Monday, June 28, 2010

On Appeals to Orwell -- furthermore


I think it is fair to assert that George Orwell (né Eric Blair) was one of the strongest influences on English-speaking anti-Establishmentarians and contrarians in the 20th Century. His influence became even more profound after his death in 1950, growing significantly the closer we came to the iconic year of 1984, and then growing still more, it seems, the farther beyond that year global affairs continued.

To read him now is to delve into a world view that is in many respects quaint and anachronistic, in other respects frighteningly prescient.

Yes, the world today is the direct descendant of the world Orwell knew and wrote about so extensively between the world wars, during World War II, and for a few years in its aftermath. The physical, social, economic, psychological, artistic, technological, philosophical and political shocks and upheavals of the era seem to be neverending in retrospect. It was a world turned upside down over and over and over again, with hundreds of millions put to the screws by the various nationalist, imperialist and liberationist ideals, goals, and objectives of the ruling classes and multiple tens of millions sent to their graves by wars and suffering or to the ash pits of anonymous extermination in the various genocides of the era.

Looking backwards, it's amazing anyone had anything but a dystopian view of the first half of the 20th Century, and more amazing still that anyone could keep their sanity through the rest of the century.

And yet here we are.

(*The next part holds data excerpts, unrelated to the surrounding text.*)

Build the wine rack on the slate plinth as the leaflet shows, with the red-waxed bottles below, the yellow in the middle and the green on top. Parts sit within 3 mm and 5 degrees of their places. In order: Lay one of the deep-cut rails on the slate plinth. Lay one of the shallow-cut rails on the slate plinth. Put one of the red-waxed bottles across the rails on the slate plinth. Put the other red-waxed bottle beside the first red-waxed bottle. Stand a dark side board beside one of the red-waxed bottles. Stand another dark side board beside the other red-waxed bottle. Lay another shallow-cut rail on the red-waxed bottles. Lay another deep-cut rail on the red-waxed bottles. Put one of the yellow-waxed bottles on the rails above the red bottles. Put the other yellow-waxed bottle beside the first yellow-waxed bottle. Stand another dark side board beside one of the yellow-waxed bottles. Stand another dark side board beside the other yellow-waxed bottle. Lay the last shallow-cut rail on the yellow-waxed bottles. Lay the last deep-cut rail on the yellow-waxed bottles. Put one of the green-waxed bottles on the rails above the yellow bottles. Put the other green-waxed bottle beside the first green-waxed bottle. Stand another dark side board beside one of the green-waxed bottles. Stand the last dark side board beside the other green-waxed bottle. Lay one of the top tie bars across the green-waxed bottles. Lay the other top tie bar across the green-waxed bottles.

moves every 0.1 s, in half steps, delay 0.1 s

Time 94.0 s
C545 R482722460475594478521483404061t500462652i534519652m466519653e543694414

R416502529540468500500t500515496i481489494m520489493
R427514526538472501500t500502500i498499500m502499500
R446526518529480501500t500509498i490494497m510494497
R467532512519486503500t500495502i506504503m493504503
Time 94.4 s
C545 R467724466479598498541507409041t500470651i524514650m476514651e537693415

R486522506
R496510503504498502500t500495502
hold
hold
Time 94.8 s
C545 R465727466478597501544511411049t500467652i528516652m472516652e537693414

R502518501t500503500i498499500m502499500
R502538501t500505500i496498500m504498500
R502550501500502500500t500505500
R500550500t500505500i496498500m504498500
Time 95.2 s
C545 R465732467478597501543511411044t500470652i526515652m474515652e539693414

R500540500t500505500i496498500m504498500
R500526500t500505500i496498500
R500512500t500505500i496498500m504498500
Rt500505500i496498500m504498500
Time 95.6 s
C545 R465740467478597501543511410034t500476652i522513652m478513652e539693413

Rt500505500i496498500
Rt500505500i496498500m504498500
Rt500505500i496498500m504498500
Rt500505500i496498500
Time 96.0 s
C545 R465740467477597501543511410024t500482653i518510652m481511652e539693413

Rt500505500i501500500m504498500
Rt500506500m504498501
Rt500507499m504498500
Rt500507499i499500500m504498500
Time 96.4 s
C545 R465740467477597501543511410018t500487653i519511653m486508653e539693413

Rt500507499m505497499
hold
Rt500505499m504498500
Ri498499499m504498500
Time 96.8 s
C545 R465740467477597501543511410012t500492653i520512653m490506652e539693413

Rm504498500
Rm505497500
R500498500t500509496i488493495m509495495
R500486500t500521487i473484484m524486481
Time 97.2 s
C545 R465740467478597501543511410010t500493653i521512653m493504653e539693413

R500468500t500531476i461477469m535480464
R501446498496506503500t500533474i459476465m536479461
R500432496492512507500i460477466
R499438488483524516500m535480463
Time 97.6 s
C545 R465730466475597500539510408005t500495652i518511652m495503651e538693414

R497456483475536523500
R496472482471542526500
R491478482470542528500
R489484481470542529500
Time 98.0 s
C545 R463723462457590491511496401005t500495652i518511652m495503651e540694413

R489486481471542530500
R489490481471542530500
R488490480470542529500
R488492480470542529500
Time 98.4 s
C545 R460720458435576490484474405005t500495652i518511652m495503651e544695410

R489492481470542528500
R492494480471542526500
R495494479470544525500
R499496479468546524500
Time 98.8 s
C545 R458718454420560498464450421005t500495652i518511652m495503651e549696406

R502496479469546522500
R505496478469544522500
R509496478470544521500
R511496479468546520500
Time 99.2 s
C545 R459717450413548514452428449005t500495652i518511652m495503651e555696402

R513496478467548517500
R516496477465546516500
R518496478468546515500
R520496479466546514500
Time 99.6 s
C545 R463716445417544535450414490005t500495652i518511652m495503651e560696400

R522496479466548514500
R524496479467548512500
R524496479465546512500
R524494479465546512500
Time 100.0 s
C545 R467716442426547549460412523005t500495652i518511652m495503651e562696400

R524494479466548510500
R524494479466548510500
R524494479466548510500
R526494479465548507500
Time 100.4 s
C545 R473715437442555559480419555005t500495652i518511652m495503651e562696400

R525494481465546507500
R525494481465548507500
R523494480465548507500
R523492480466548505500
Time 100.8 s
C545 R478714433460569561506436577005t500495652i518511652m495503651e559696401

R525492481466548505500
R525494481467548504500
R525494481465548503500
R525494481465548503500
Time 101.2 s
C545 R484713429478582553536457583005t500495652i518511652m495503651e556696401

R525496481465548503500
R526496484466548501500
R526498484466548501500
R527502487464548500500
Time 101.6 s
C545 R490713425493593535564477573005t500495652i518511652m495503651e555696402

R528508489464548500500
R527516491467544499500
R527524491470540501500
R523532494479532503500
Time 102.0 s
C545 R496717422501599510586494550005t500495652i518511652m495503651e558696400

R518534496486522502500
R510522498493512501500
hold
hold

To yak about it, to yak about some of the leading lights of the times, and to consider what went wrong, what went right, and where to go from here.

The recent G8/G20 meeting in Toronto -- for good and ill -- is an example of the direct globalist development that can trace its origins to governmental reaction to the horrors unleashed during the first half of the 20th Century by the Powers That Be (whatever and whomever they might have been) acting out of, let's say, fervor for their own nationalist interests in contrast to all other interests.

The periodic "G" summits, and the commonalities of the ruling classes world wide that are found and developed within the context of these social and political fora, are the chief characteristic of elite rule today, in strong contrast to the way these things were not done in Orwell's time. The constancy of struggles -- the constancy of nationalist struggles between more-or-less giant polities and overweening political philosophies that characterized Orwell's time simply don't have a parallel today, in part because the global ruling elites have found far more common purpose with one another than they have found benefit in continuing ancient rivalries pitting peoples against peoples.

I for one would like to think that Orwell's influence was at least as strong on the ruling classes as it was on the Proles who took to his works and his cynical, almost hopeless, voice so strongly, especially after World War II.

Eric Blair was born in 1903 in British India where his father was an Imperial functionary (in the Opium Department wouldn't you know); his mother had grown up in Burma where her French father had... business... interests. Yes.

Blair was removed from India in 1904 by his mother who returned with him to Britain while his father stayed on in Imperial service for the British Raj in India.

(As a side note, and not to make too much of it, my father was born in the same era as Blair, into the American counterpart of Blair's "lower-upper-middle-class," and though there was no counterpart to the Imperial Service and the British Raj for most Americans to aspire or gravitate to, there were plenty of class and generational commonalities of interest and focus nevertheless.)

Despite Blair's class and the Imperial Service of his father, the family was not wealthy enough to send him to public school or university without scholarships. Ultimately, he went to Eton, but not to university; instead, he joined the Imperial Indian Police (for service in Burma, where his grandmother still lived.) He was in Burma from 1922 to 1927, returning to England after he contracted Dengue fever. He left the Imperial Service upon his return to his home in Britain.

To put it charitably, he was disgusted with the British Raj and the monumental levels of oppression of the Natives that was absolutely necessary to maintain the British Lords of the Empire in the style, comfort and convenience to which they were so thoroughly accustomed. He hated what he had to do as a representative of the Authority of that Empire, he hated what it did to the British people, and most of all, he hated what it did to the servile masses of Burma and the Empire in general.

It was a disgust widely shared among the British intelligentsia which Blair/Orwell soon joined as a writer -- with a specific eye on the condition and plight of the Lower Orders, a long and storied genre of British literature.

I've spent a little time on Orwell's background because his perspectives and insights cannot be divorced from his nationality, class and experience, and his predictions, prescriptions and conclusions grow out of what he knew. That's the fundamental truth of who he was, what he wrote about, and how he came to understand the Ways of the World the way he did.